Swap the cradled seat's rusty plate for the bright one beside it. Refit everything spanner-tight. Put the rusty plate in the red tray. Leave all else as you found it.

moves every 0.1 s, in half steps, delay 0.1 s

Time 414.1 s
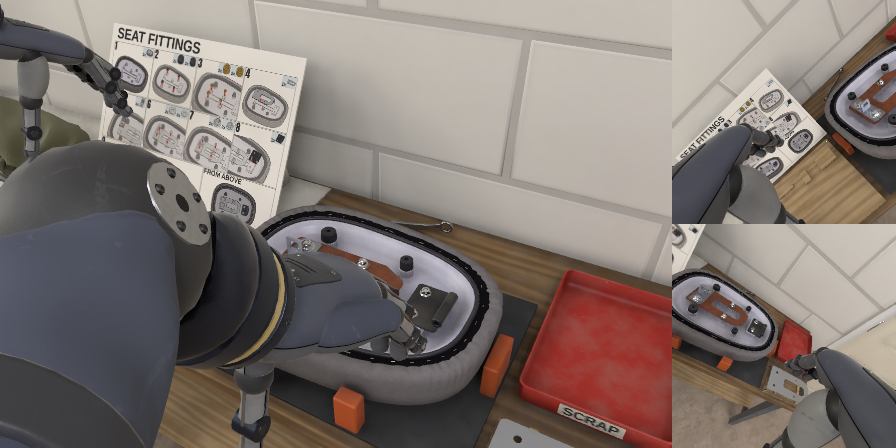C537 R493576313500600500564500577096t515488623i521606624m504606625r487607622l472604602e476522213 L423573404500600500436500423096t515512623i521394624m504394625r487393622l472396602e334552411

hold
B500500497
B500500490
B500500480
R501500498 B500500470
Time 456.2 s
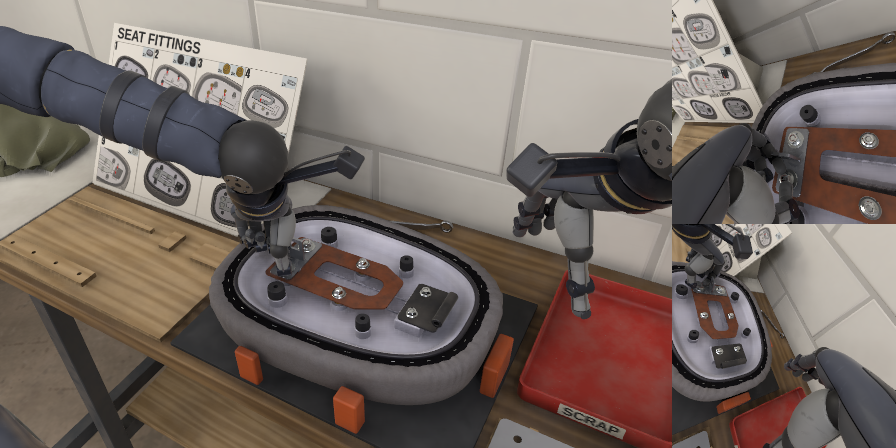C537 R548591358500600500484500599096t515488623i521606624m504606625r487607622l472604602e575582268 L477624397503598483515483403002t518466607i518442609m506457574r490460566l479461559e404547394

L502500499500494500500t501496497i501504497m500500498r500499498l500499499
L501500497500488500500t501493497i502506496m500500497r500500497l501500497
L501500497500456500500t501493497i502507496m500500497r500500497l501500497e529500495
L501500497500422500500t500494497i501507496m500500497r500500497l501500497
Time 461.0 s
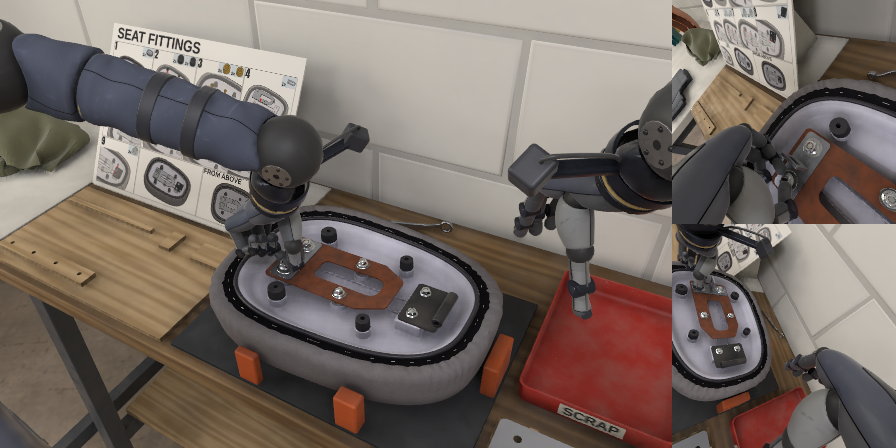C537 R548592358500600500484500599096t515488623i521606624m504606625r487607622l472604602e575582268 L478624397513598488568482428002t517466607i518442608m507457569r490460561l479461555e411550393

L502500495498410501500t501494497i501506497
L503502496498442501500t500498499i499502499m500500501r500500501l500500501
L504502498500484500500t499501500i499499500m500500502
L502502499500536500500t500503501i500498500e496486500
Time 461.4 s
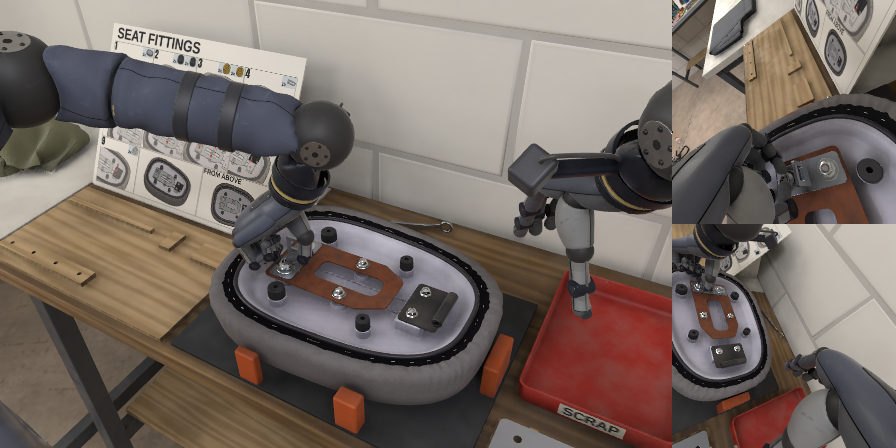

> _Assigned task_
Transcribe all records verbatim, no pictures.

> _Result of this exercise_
Swap the cradled seat's rusty plate for the bright one beside it. Refit everything spanner-tight. Put the rusty plate in the red tray. Leave all else as you found it.

moves every 0.1 s, in half steps, delay 0.1 s

Time 414.1 s
C537 R493576313500600500564500577096t515488623i521606624m504606625r487607622l472604602e476522213 L423573404500600500436500423096t515512623i521394624m504394625r487393622l472396602e334552411

hold
B500500497
B500500490
B500500480
R501500498 B500500470
Time 456.2 s
C537 R548591358500600500484500599096t515488623i521606624m504606625r487607622l472604602e575582268 L477624397503598483515483403002t518466607i518442609m506457574r490460566l479461559e404547394

L502500499500494500500t501496497i501504497m500500498r500499498l500499499
L501500497500488500500t501493497i502506496m500500497r500500497l501500497
L501500497500456500500t501493497i502507496m500500497r500500497l501500497e529500495
L501500497500422500500t500494497i501507496m500500497r500500497l501500497
Time 461.0 s
C537 R548592358500600500484500599096t515488623i521606624m504606625r487607622l472604602e575582268 L478624397513598488568482428002t517466607i518442608m507457569r490460561l479461555e411550393

L502500495498410501500t501494497i501506497
L503502496498442501500t500498499i499502499m500500501r500500501l500500501
L504502498500484500500t499501500i499499500m500500502
L502502499500536500500t500503501i500498500e496486500
Time 461.4 s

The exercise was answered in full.